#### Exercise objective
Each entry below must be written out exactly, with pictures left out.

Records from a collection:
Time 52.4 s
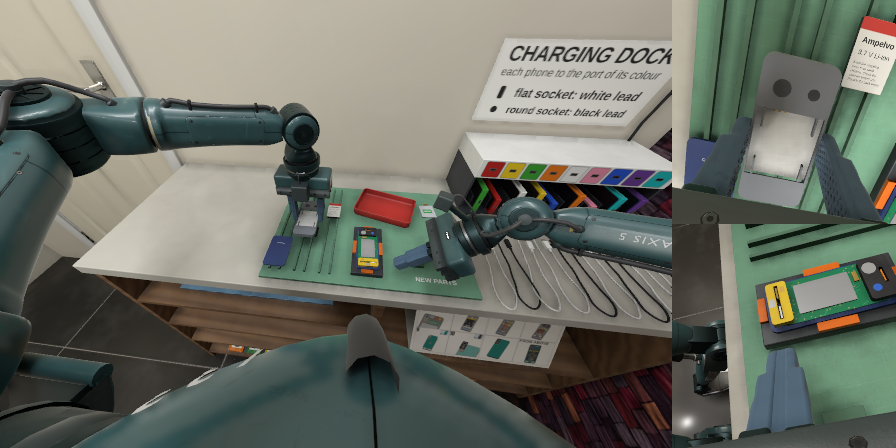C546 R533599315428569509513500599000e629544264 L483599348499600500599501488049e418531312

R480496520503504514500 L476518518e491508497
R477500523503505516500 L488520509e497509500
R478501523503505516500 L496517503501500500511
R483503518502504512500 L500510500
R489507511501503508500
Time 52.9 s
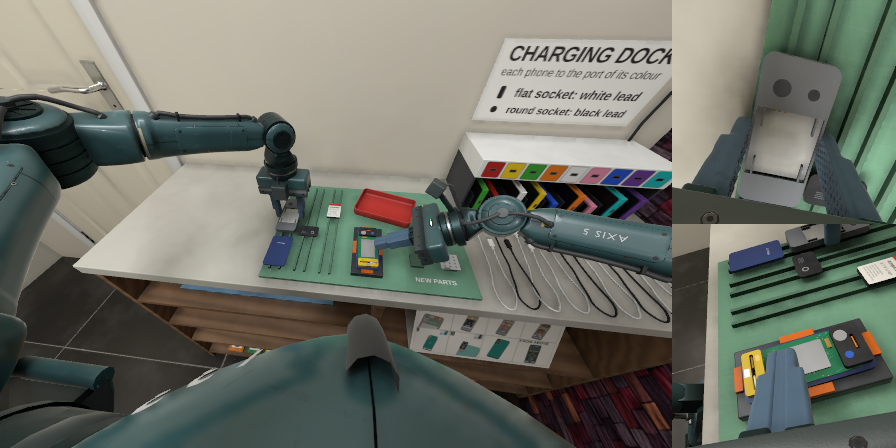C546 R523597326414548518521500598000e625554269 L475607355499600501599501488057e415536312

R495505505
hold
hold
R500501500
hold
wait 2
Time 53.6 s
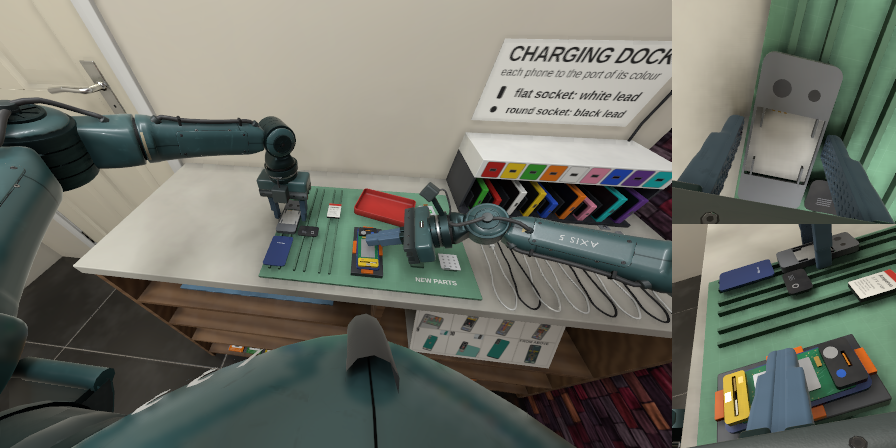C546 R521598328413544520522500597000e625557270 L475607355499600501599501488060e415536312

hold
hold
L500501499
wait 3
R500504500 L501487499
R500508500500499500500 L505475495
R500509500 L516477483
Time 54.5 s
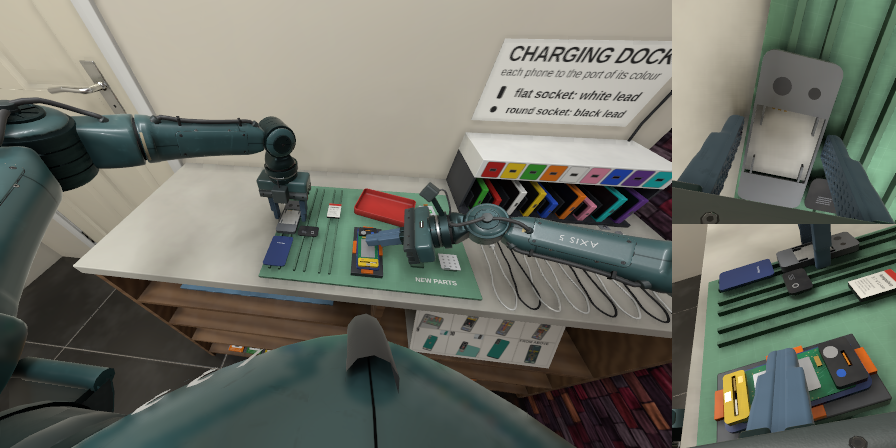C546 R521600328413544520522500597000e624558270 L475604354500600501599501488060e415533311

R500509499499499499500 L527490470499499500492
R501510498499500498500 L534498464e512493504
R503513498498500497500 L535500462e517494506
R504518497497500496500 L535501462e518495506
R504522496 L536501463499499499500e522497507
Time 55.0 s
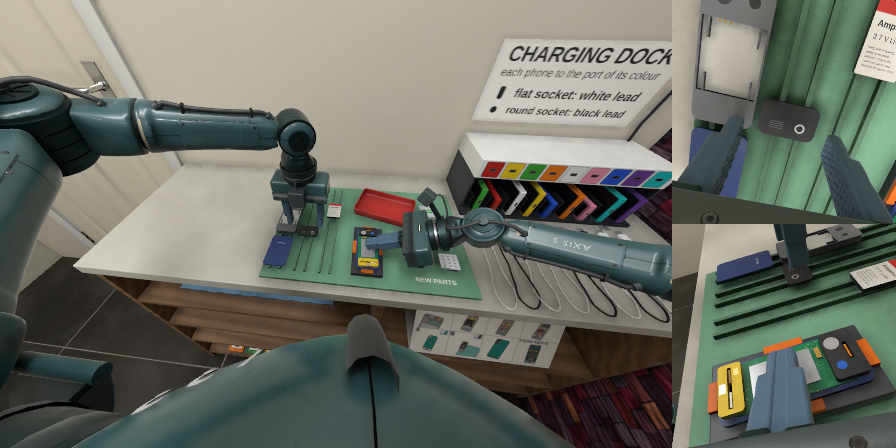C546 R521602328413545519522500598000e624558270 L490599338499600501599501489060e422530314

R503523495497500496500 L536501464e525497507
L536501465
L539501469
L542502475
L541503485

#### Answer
Time 52.4 s
C546 R533599315428569509513500599000e629544264 L483599348499600500599501488049e418531312

R480496520503504514500 L476518518e491508497
R477500523503505516500 L488520509e497509500
R478501523503505516500 L496517503501500500511
R483503518502504512500 L500510500
R489507511501503508500
Time 52.9 s
C546 R523597326414548518521500598000e625554269 L475607355499600501599501488057e415536312

R495505505
hold
hold
R500501500
hold
wait 2
Time 53.6 s
C546 R521598328413544520522500597000e625557270 L475607355499600501599501488060e415536312

hold
hold
L500501499
wait 3
R500504500 L501487499
R500508500500499500500 L505475495
R500509500 L516477483
Time 54.5 s
C546 R521600328413544520522500597000e624558270 L475604354500600501599501488060e415533311

R500509499499499499500 L527490470499499500492
R501510498499500498500 L534498464e512493504
R503513498498500497500 L535500462e517494506
R504518497497500496500 L535501462e518495506
R504522496 L536501463499499499500e522497507
Time 55.0 s
C546 R521602328413545519522500598000e624558270 L490599338499600501599501489060e422530314

R503523495497500496500 L536501464e525497507
L536501465
L539501469
L542502475
L541503485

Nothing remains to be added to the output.